A smirk lifts his lips, although his expression remains haggard and stressed. “How is it that I ended up with the one girl in the world who thinks I look like hell?”
“Because you value honesty in a relationship,” I sign, giving him an overly sweet smile.
He sticks his tongue out at me, but finally puts down the guitar. With a flick of his hand, he gestures for me to follow him as he heads for the living area. “Come on,” he signs. “We could both use a nap.”
“I’ve been resting all day.”
“And it’s clearly given you way too much time to worry about me. I’m fine. I just always get nerves before I perform. But if you really want to make me feel better, come take a nap with me.”
I give a relenting sigh and trail after him into the living area. I pause by the couch, but he grabs my hand and tugs me toward his bedroom. A flare of panic rises in my chest, and I try to calm it by taking a deep breath. I place my hands on my hips and do my best to put on a fierce expression. Jace’s smirk tells me that I fail miserably.
“I’m not having sex with you,” I snap.
He holds up his hands innocently. Then he quickly signs, “I wasn’t expecting you to.”
I cross my arms over my chest. “You’re trying to lead me into your bedroom.”
“I wasn’t going to make you nap on the couch. Believe it or not, I’m a big boy, and sometimes I actually share things. Like my bed.” I give him an accusing look and he chuckles, a mischievous glint showing in his pale eyes. “I can share a bed without having sex.”

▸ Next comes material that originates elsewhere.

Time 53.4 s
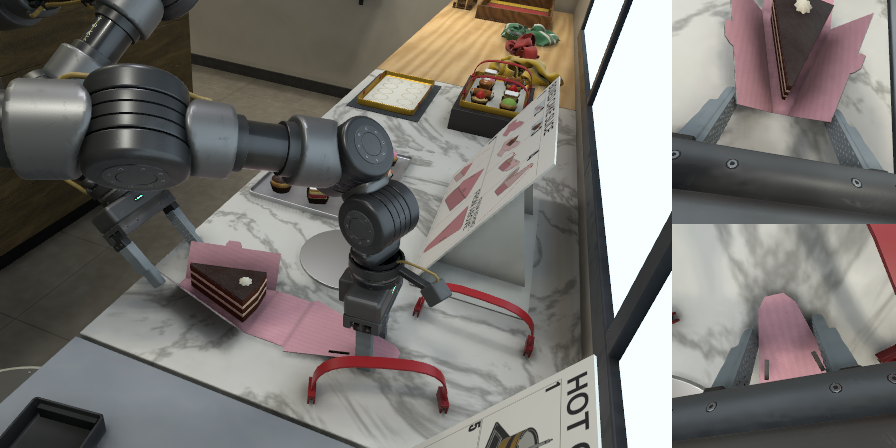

If I’ve learned anything about Jace in the short span I’ve known him, it’s that he’s honest. Probably too honest for his own good. And he gave me no reason not to trust him when we slept together on the couch, so I take his hand as he offers it to me again. He keeps his grasp gentle as he leads me into the back, and I’m struck again by the unique smell of his bedroom—faint cologne and wood varnish. I decide
I kind of like it.
Jace leads me over to the bed. It’s been made, but judging by the way the blankets are all rumpled in the corners, I have a feeling it usually isn’t. Which is actually a little surprising, considering how pristine the rest of the RV is. Actually, now that I take the time to really look around, I realize there are a lot of things different about this room. It’s pretty messy, with dirty clothes kicked into the corner, and his nightstand littered with notebooks and novels.
Jace has a stack of mystery books there, and I almost laugh as I notice a sci-fi novel resting next to them. Killer must be rubbing off on Jace more than he thinks. Under the sci-fi book is a romance novel, which makes my eyebrows raise. Jace rolls his eyes again and tugs me onto the bed, where we both sit on the edge.

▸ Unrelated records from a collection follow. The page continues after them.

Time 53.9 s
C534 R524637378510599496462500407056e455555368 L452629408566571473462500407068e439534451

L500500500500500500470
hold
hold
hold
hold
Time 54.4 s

“Romance books?” I sign, unable to keep an amused smile from my lips.
He blushes. Actually blushes. I laugh a little as I watch his cheeks redden. “They’re good for songwriting,” he explains. “Popular songs are all about romance, and I kind of fail in that arena. So I try to learn from books.”
I gently kiss his cheek. “You don’t always fail.”

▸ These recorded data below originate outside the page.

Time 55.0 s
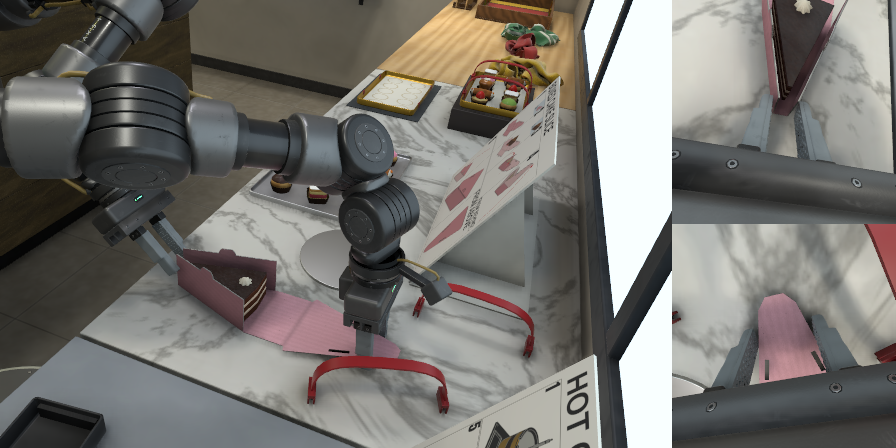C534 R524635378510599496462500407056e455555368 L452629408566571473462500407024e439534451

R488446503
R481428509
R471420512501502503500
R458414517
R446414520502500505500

He shrugs, like he isn’t sure how to respond to that, and I lean into his warm shoulder and close my eyes. His arms wrap around my waist, and for a moment, I’m able to pretend that everything is okay. That I’m not on the run, that I don’t have to be scared of my dad, that my hearing is still intact and my mom is still alive.
He lies down on the bed and tugs me down too, so I’m lying beside him. I rest my head on his chest, and he gently strokes my hair, lulling me close to sleep. Just as I’m about to drift off, I feel warm breath and vibrations close to my ear. I open my eyes and look up, finding Jace smiling down at me sheepishly.
“Did you say something?” I ask.
He nibbles at his lip, clearly debating whether or not to repeat what he’d said. “I said you’re beautiful.”
I blush, and he laughs gently. I think back to the first time I watched him laugh, and how contemptuous and angry it had felt. Now it just seems . . . happy. I smile as he brushes his thumbs over my reddened cheeks.